另外,还有一点,我觉得,作为一个刊物的编辑,不能对哪一派带过多的倾向的色彩,他要有比较冷静的公平的态度。不管什么表现手法,什么流派,我要看你的思想深度,表现手法所能达到的水平。现在某些刊物的确有一种倾向,某种流派倾向的作品比较多,甚至它的主编就喜欢这样的作品。主编他不喜欢的作品就嗤之以鼻,这种现象虽不是很严重的,但也还是多多少少存在。作为文艺的领导——因为刊物左右一代文风——我觉得还是持一种比较冷静公平的态度为好。
六、您比较留心哪些作家的创作动向?您有空看外国文学作品吗,近年读了哪些,印象如何?
我也是比较留心熟人的作品。我看书向来是东一榔头西一棒子,也许上午看了关于王羲之的兰亭考,下午也许看海明威的小说,蛮不相干。作家的创作动向,我是没有太留心。外国文学作品,也有的看过了,过些年再找来看一看。例如,海明威的《老人与海》就看过几遍了。这几年我看的作品印象比较深的,除了海明威之外,大概是卡夫卡。卡夫卡的《变形记》,真是写得好,但是海明威的思想和卡夫卡的思想不一样,我觉得他的表现方法,很有他的独到之处。苏联的作品很久没看了,偶尔也看看舒克申的作品,但看得不多,我觉得这个作家很有特点。我觉得苏联的作品不像“四人帮”时期所咒骂的那样,人家还是探索新的东西,而且道路是比较健康的。舒克申我觉得是很有才华,充满诗意,也充满哲理。我只是零零碎碎,不是有目的去看,不像有些人这个时期专门看库普林,那个时期看另一个作家的作品。我倒是前几年看得最多的是契诃夫,过去有几年我是每年把契诃夫通读一次,现在因为很忙,也没时间去读他了。安东诺夫的作品,我也比较喜欢。大概我看的作品,一个是随便碰到的,一个可能是跟我气质比较接近的,或是表现方法比较接近的那些作家。比如现在让我看巴尔扎克,我是怎么也看不下去,我对巴尔扎克没什么缘分,当然我还是硬着头皮读了几本。比如像狄更斯,我年轻时很喜欢,现在又不想看。我看外国作品倒是比较倾向于有点现代的作品,因为它跟我们时代比较容易接近,虽然它是外国的东西。我看东西没什么目的,我觉得杂乱无章地读书也有好处,因为作家他不是研究工作者,对味我就看,舒服我就看,从兴趣出发。
我再说一点对我们这个刊物的希望。
我希望这个刊物能把古今中外沟通起来,一个就是用比较文学的方法把中国的当代的这个作品或者带有某些思潮性的作品,跟外国的当代文学放在一起看,就是把中国作品放在世界范围里看,怎么评论它。外国作品有时不一定很好,中国的某些个作家或某些作品,放在世界范围里,我们怎么看,这个工作你要不做外国人就做。

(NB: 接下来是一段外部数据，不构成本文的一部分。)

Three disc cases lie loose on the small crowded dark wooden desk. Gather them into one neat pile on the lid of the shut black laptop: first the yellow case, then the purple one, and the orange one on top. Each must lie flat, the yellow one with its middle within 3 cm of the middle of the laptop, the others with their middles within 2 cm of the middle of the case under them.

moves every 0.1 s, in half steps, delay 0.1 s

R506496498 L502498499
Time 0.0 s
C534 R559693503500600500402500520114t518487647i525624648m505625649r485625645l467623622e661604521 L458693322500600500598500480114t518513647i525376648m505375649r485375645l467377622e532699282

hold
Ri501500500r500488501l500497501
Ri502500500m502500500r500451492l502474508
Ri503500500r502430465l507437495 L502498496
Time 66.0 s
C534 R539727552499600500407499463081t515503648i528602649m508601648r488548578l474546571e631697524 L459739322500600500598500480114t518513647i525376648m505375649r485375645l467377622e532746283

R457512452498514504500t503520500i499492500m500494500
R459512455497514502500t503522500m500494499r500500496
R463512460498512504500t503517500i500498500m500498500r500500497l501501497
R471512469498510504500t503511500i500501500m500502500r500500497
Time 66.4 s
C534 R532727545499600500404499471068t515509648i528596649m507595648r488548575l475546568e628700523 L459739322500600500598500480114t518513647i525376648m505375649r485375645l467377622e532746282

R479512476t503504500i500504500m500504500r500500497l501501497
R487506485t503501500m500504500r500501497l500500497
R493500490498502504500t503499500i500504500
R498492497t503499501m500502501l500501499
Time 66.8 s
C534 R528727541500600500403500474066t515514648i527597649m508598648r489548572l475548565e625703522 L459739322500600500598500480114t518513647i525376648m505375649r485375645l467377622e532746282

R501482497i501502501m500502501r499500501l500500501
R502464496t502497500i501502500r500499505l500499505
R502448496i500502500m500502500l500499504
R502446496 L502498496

另外就是,我希望把古今沟通起来,我很希望大学里讲中国文学史的人,你联系到当前的文艺创作,你就说,中国某些人在当代文学创作上有些什么影响,某些个作家是受了哪些个人的影响,要不成了没有祖宗的人了。所以,我倒设想,能不能有人写一个魏晋文学对鲁迅作品的影响,或者是从郦道元起中国的游记对当代小说景物描写的影响。我总觉得你大学讲文学史,讲作品,没有一个人,也没想过,也没点胆量,说我就把邓友梅的作品跟古代哪一个作品联在一块儿讲。我觉得否则总是停留在研究者的案头,它不直接影响当前的创作。
注释
原载《当代文艺思潮》一九八三年第一期,是该刊编辑部于一九八二年九月十八日组织的座谈会笔录。该座谈会以问答形式完成了六个议题的讨论,参与者还有林斤澜和邓友梅。本篇仅保留作者发言内容。